In today’s work world it is makeup of diverse individuals which strives towards a successful outcome. However, working for a small or large company, individuals are looking forward to meeting the needs of the organization. In order to meet the needs of the organization, employees are to be in rivalry with hourly and salary wages. In additions to the hourly and salary wages, individuals are often attracted by organization benefits which usually consist of employee searching for discounts in 401k retirement plans and cheaper life insurance.
The attractions to employees are health care insurance benefits, which usually includes comprehensive medical, dental and vision plans for individuals and their family members. Therefore, health care is considered a goods and service which has a high demand in the economics refer to consumers making rational choices to maximize utility, the intentions of this paper is to clarify the beneficial health care plans offered to Castor Collins Health as a group resulting from the Simulation review. In this selections which are chosen will clarify the Maximized profits and minimized risks from the reasons for choosing certain planning.
Organizations are requiring health care benefits which are important to employees. It is beneficial to both employers and employees if any accidents, injury, burglary, or fire. It maintains the employee status for the organization. Economics play an immense role in selecting the correct health care plans which the organization ensure the plans offered accommodate their needs, meeting the standard which is requirements, and are cost-efficient. Corporate owners recognize the importance of developing a plan with the health care insurance provider which can maximize profits and minimize risks for the organization.
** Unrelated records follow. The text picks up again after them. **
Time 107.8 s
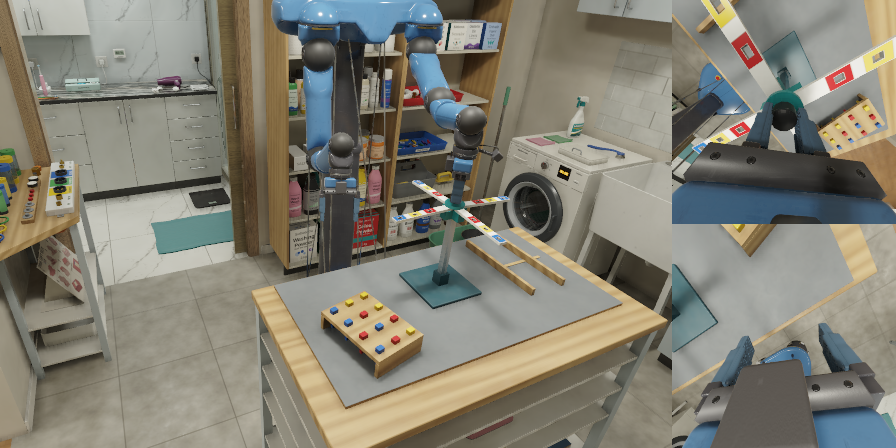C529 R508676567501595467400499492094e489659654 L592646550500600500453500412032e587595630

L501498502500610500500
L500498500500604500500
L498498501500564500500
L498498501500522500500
The HMO’s is known as Health Maintenance Organizations, which preferred as a health plan used by different organizations. Castor Collins Health has chosen a representative for the company, to address the status which was selection against the other. In, 1999 Castor Collins was founded as a health plan as a regional HMO in the state of Pantome. The health insurance and health care services which are provided to over 100, 000 enrollees through its statewide network which consists of physicians and hospitals, which utilizes a capitation model to pay its network of health care providers.
The company is not satisfied with the current number of enrollees and is looking to increase its numbers significantly. The Vice President and Strategy and Financial Planner at Castor Collins, goals are to come up with some type of beneficial health insurance plan to meet the growing needs of the organization. The organization was approached by two groups of individuals which providing health insurance. However, between the groups there are a difference in employees by 600 people and a maximum premium willing to pay by five hundred dollars. Both groups do not have employer insurance; however, they both must pay for their own insurance.
“The group ConstructIt consists of 550 men and 450 women between the ages of 26 through 42 years. About 60 percent of the group is married” (University of Phoenix, 2013); therefore, the spouse and children of the employees must be considered when making a decision. “Thirty two percent of the individuals at ConstructIt have a work profile which consist of great physical activity, twenty five percent consist of moderate physical activity, and the remaining forty three percent is highly involved in sedentary activities” (University of Phoenix, 2013).
Because the health care market is complex due to uncertainty on the supply and demand side, moral hazard, and adverse selection, the process of decision making for selecting proper health plans are more complex. The plans offered to Castor Collins Health are significant; however, only one can be chosen. Option one, Castor Standard does not cover pre-existing and option two, Castor Enhanced does cover pre-existing medical conditions. Castor Enhanced Minor is a third option which is customized. Therefore, about 38% of the employees are not a major risk for the organization.
However, 18% of the employees smoke cigarettes and 13% suffer from respiratory illness. Although, obesity is a risk factor for the organization which about 39% of the employees suffer from obesity and are considered a risk for other illnesses which is connection to obesity. The simulation shows ConstructIt to have less medical issues with their employees than E-Editor as a low rationale for pre-existing conditions; however, the Castor Standard plan appears to be beneficial since it does not cover pre-existing medical conditions for the organizations.
Order to charges the premium the Annual Earnings is $3428 for ConstructIt, which is much less than E-Editors. This risk is lower for providing this plan and unfortunately the returns are as well. It seemed to be a better option for the employees. Therefore, no plans were selected for the other group because the rates would have been immerses higher because the employees had more issues and conditions. The premiums would have been immerses higher and they would be more reluctant to pay them.
Therefore, in the health care industry it is very demanding; however, it is often difficult to meet the needs of each individual when providing benefits in the workplace. Healthy employees bring success to the workplace. If employees can maintain their health on the job, it would be sufficient to provide beneficial insurance packages to each individual and their family members. This simulation helped to enhance the decision making process for a enormous company by determining which insurance plans were appropriate based on the needs of the organization and its employees.